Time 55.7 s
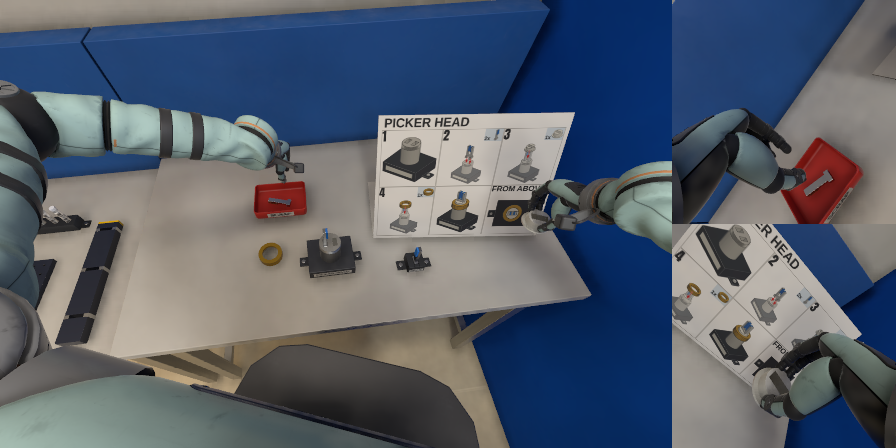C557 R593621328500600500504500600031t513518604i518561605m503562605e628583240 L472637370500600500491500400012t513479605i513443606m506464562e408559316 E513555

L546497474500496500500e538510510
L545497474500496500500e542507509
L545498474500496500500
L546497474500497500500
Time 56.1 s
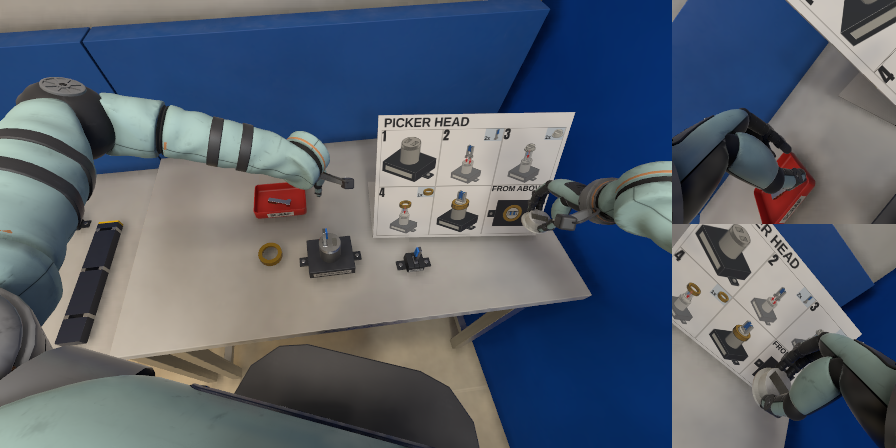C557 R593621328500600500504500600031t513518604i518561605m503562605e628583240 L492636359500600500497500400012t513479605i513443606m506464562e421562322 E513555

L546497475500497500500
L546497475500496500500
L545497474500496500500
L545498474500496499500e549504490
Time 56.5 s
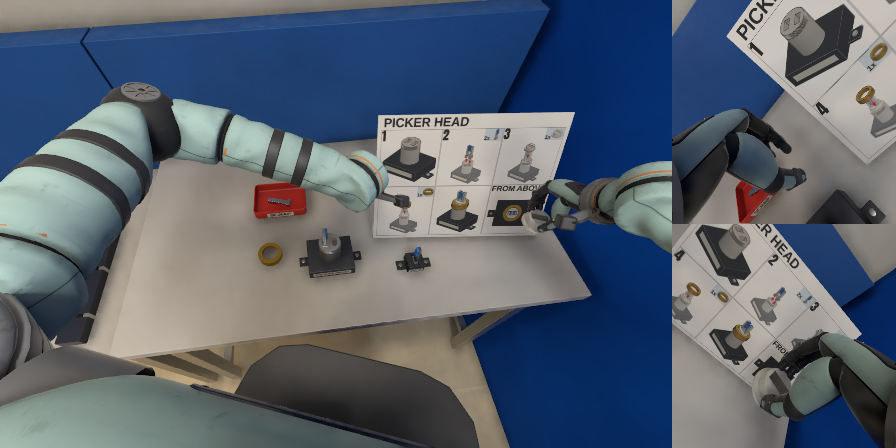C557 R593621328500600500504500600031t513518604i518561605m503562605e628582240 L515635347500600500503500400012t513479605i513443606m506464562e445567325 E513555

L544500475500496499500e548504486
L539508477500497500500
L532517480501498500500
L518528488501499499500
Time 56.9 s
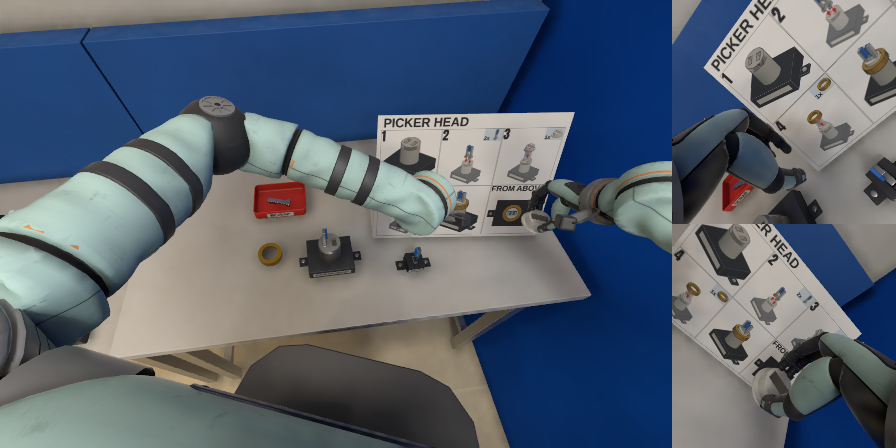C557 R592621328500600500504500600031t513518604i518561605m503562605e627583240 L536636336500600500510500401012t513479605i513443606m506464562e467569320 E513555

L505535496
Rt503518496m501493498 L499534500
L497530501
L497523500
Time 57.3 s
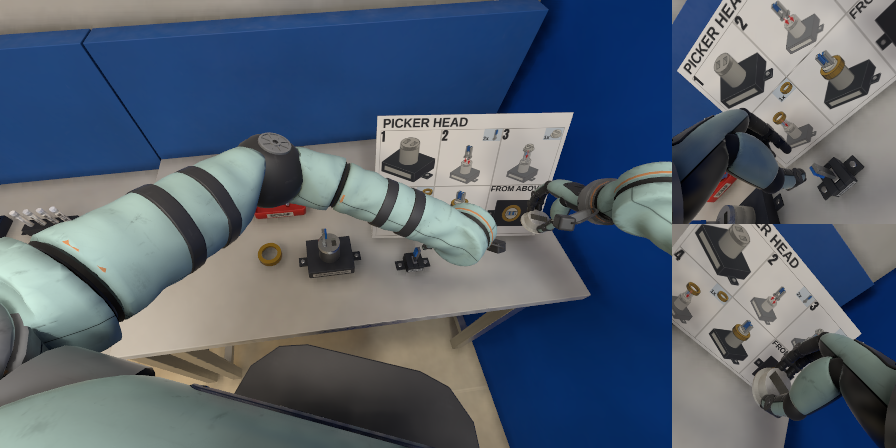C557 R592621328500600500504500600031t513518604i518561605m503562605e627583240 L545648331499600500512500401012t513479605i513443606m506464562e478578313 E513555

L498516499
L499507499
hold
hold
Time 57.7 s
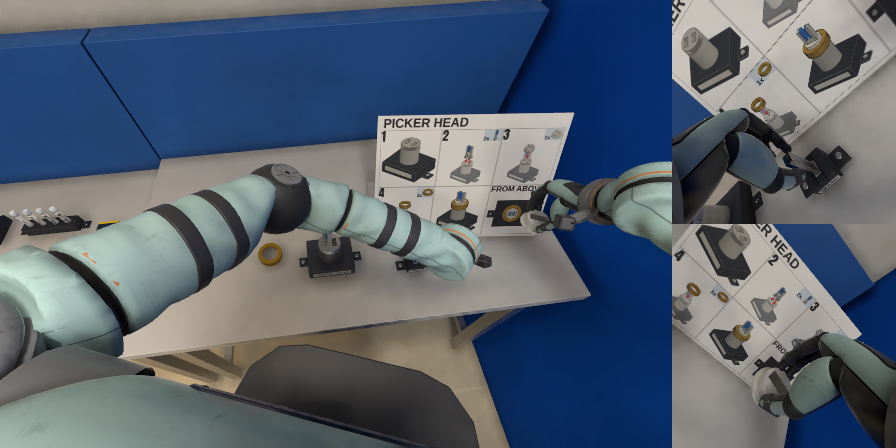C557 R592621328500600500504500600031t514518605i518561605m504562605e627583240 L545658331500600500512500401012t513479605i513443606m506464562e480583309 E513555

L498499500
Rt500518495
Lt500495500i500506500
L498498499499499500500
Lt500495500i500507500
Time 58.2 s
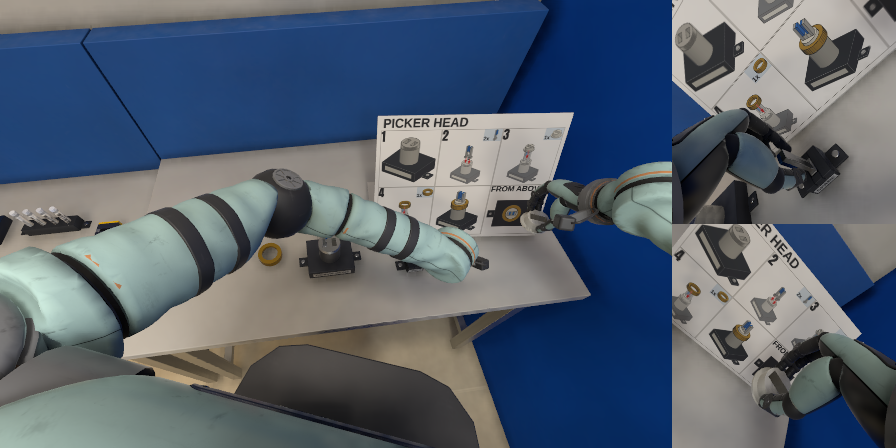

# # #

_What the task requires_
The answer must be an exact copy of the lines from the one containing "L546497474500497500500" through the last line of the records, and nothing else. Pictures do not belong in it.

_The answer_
L546497474500497500500
Time 56.1 s
C557 R593621328500600500504500600031t513518604i518561605m503562605e628583240 L492636359500600500497500400012t513479605i513443606m506464562e421562322 E513555

L546497475500497500500
L546497475500496500500
L545497474500496500500
L545498474500496499500e549504490
Time 56.5 s
C557 R593621328500600500504500600031t513518604i518561605m503562605e628582240 L515635347500600500503500400012t513479605i513443606m506464562e445567325 E513555

L544500475500496499500e548504486
L539508477500497500500
L532517480501498500500
L518528488501499499500
Time 56.9 s
C557 R592621328500600500504500600031t513518604i518561605m503562605e627583240 L536636336500600500510500401012t513479605i513443606m506464562e467569320 E513555

L505535496
Rt503518496m501493498 L499534500
L497530501
L497523500
Time 57.3 s
C557 R592621328500600500504500600031t513518604i518561605m503562605e627583240 L545648331499600500512500401012t513479605i513443606m506464562e478578313 E513555

L498516499
L499507499
hold
hold
Time 57.7 s
C557 R592621328500600500504500600031t514518605i518561605m504562605e627583240 L545658331500600500512500401012t513479605i513443606m506464562e480583309 E513555

L498499500
Rt500518495
Lt500495500i500506500
L498498499499499500500
Lt500495500i500507500
Time 58.2 s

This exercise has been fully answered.